If I had to use my Dell with Windows, I know I would be far less productive than I am under Linux. I know because I tried (from 2008 to 2010).

Unless you are developing for Windows (something that pretty much implies you are running Visual Studio), I wouldn't advise you to use Windows as your development platform. And, if you aren't, it's only natural that testing on Windows incurs an extra cost.

Having said that, it shouldn't be that complicated to set up Windows VMs to run automated Selenium-driven tests and plug those into Jenkins.

If you test manually, you are doing it wrong.

Safari is available for Windows. If developers were running Windows they could test IE, Chrome, FireFox and Safari all at once.
The thing is, buying Apple hardware immediately solves my problem for a long time. I may only have to upgrade the OS (cheaply and painlessly) from time to time.

If MS could offer the same, no problem. Those two days of struggling and the repeat performances to come are way, way more expensive than buying a Mac. My time and the time of my devs is way more valuable than a Mac Mini.

You obviously never had to work on a huge project that has to support IE browsers.

My company has to do that and we spend countless hours on IE specific tasks.

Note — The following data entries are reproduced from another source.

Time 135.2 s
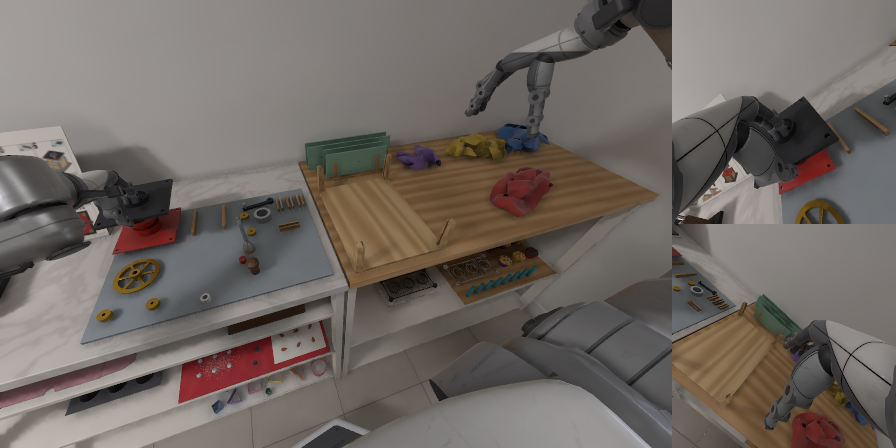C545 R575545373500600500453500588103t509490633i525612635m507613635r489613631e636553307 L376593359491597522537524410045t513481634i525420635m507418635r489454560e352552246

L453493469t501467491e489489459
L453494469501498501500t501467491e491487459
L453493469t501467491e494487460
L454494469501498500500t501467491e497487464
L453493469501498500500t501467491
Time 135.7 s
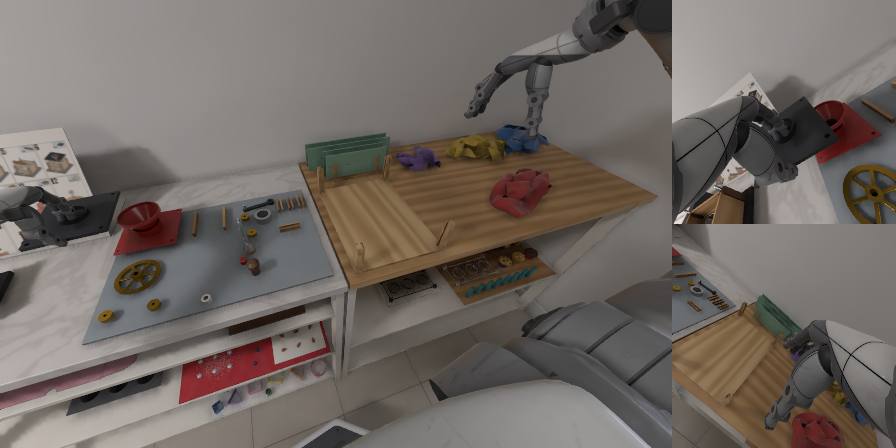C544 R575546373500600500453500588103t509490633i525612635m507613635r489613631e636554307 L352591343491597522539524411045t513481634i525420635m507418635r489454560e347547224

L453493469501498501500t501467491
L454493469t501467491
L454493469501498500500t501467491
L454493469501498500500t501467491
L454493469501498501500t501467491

It works on IE10? great! I don't know if it will on IE11. Or if microsoft will find another way to break open standarts.

If we had a choice of not supporting IE, we'd do it. Not because of Mac, not because of Linux. Because of IE and nothing else.

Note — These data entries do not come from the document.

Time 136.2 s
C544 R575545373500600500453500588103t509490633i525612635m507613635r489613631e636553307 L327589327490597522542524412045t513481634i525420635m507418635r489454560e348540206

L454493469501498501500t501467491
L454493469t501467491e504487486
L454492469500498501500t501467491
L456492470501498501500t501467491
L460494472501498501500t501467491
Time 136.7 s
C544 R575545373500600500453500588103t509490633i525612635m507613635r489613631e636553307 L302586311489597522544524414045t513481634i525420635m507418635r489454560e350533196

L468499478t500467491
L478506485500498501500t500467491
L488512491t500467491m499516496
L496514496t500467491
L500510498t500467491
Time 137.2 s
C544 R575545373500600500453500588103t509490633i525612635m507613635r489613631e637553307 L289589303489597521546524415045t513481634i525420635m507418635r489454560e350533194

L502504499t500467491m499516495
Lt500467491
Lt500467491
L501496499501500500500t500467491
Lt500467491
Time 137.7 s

It's not really difficult at all to test.

MS provides the virtual machines free of charge, and VirtualBox is free as well. That's everything you need to run and test in IE, from IE6 to IE9 right now.

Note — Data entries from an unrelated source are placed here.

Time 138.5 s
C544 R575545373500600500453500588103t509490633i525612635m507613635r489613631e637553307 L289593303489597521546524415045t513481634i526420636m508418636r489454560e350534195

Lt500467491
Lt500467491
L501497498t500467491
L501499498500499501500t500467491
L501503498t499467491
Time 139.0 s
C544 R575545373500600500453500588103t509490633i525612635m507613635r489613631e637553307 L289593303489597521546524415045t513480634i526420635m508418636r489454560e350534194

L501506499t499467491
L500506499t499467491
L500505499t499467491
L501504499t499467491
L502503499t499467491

If you want to test multiple versions of IE, you need to do some time intensive VM cloning to trick VirtualBox into thinking they're actually separate images. Then configure and install IE's debugger tools for each image. Then, when the VMs expire in a few months repeat that process.

Add to that the problem of VMs booting slow, running slow, and consuming tons of memory on my otherwise-fast dev machine.

> If you want to test multiple versions of IE, you need to do some time intensive VM cloning to trick VirtualBox into thinking they're actually separate images.

No, you don't. You just run different images. Downloaded from MS. I have them installed. Right now. IE7, IE8, IE9. IE9 is currently running. Even still, for the most part, IE9 makes debugging easy, as you can run in IE7 and IE8 mode. That takes care of the rest of the problems I've faced.

Yes, testing in IE sucks. It's not an enjoyable experience, but it also doesn't take much effort.

> Then configure and install IE's debugger tools for each image.

This is not an issue. You make this sound like it takes a lot of work. It's not.

> Add to that the problem of VMs booting slow, running slow, and consuming tons of memory on my otherwise-fast dev machine.

I'm running this on a MacBook Air. Yes, they aren't lightning fast, but they are usable for debugging purposes.

> Then, when the VMs expire in a few months repeat that process.

That's not true, either. I've been using my IE7 one, for example, since October.

I used to have a beast of a machine with a VM for IE6 - 9. It was super easy to test all of them simultaneously.

In modern times however, I think when we try to support IE it will be 9 and higher. It's not that it's too much work, rather that IE 8 and lower users are hurting the internet.

Try BrowserStack, it's awesome. I am not affiliated with them in any way, but we have to support several different configurations for our web application and it's pretty impressive. Much better than having several virtual machines locally which I used to do!